My parents were in this dream too. I was living with them. They didn’t figure prominently. My dad was annoyed that I was up late in the basement doing homework, and my mom was playing supportive. My dad was an additional stressor, but that was about it. I was hiding in the basement from him though. I was always afraid of the basement when I was a kid. I had dreams about being chased around down there.
Right now (in awake world) I’m eating a vegan breakfast in day one of my experimental vegan athlete diet (Vega). It is a twelve week diet from a book. I am trying it out. It is free from common allergens- gluten, soy, corn, as well as dairy, eggs, and meat. I am hoping I might get more energy, be sick less, and lose some weight. If I feel better in 12 weeks I’ll keep going, and if not, I’ll stop. It was time-consuming getting started. I spent several hours yesterday grocery shopping, on top of an hour last Thursday and many hours compiling my grocery list.

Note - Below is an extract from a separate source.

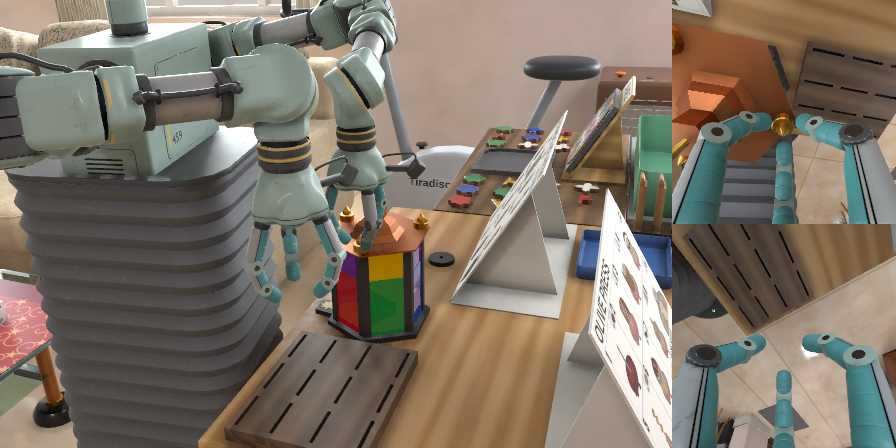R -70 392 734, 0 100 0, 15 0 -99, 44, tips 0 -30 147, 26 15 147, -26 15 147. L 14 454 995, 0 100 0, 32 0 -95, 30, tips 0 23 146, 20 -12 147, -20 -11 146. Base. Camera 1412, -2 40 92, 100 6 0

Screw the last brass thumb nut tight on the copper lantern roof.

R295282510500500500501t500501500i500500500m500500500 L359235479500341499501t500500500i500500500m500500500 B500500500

There is a lot of fruit and vegetables, seeds and nuts, and things I’ve never bought before like hemp protein and brown rice miso paste. Then I spent about 3 hours last night preparing and cooking for today. I made yam pancakes (no flour), energy bars, a salad, salad dressing, and a smoothie. So far it tastes pretty good. I really, genuinely like vegetables and most “health” food, so I am lucky. It’s not such a stretch for me to switch to this diet. I do like preparing food too, although I hope it doesn’t take quite so long every time. This is a pretty serious diet.
This is day one of giving my subconscious a VOICE. I usually have very detailed and vivid dreams, but I woke up today sweaty but not in the middle of something. I listened to my guided imagery last night, so that might have helped. Last night/morning, I dreamt I was driving a really nice, red sports car, but I couldn’t control it. The brakes didn’t work sometimes, and sometimes they were VERY sensitive. The steering was the same way. I kept thinking how great it was that I had this fantastic car, but damned if I could drive it. Seemed like a pretty accurate metaphor for my life. I have a great life, my dream life in a lot of ways, but I often feel out of control and that it’s not quite working because I can’t get it to do what I want it to do. I’m afraid of crashing and destroying the whole thing. I want to reach into my mind and see what is going on in there. There is a primordial soup of pain and fear and longing that wants to get out. I want it to get out. I had a vision a while ago, in EMDR, of these feelings growing out my back into large, beautiful wings, anchored in my body by a core of strength and resilience that came from my earlier experiences. The wings are kind of a dirty white, almost grey, but they are stunning and gorgeous and strong, and they can do what I couldn’t do when I was a kid- strike back with incredible force or fly me out of there. My rats are like little envoys from that place inside me that the wings grew out of. They are creatures of survival, smart, clever, resourceful, adaptable, resilient, but also full of personality. They are funny, sweet, loving, social, and curious. They survive, but that’s not all they are. They are strong and persistent, but also cute and sweet. They are my spirit animal. We understand each other. A rat in human form has wings though. My therapist thought my superhero power was holding all the pain and anguish and despair of my childhood away from me, but my superhero power IS that pain and anguish and despair. It’s what my strength grows out of. It’s the primordial soup of my life.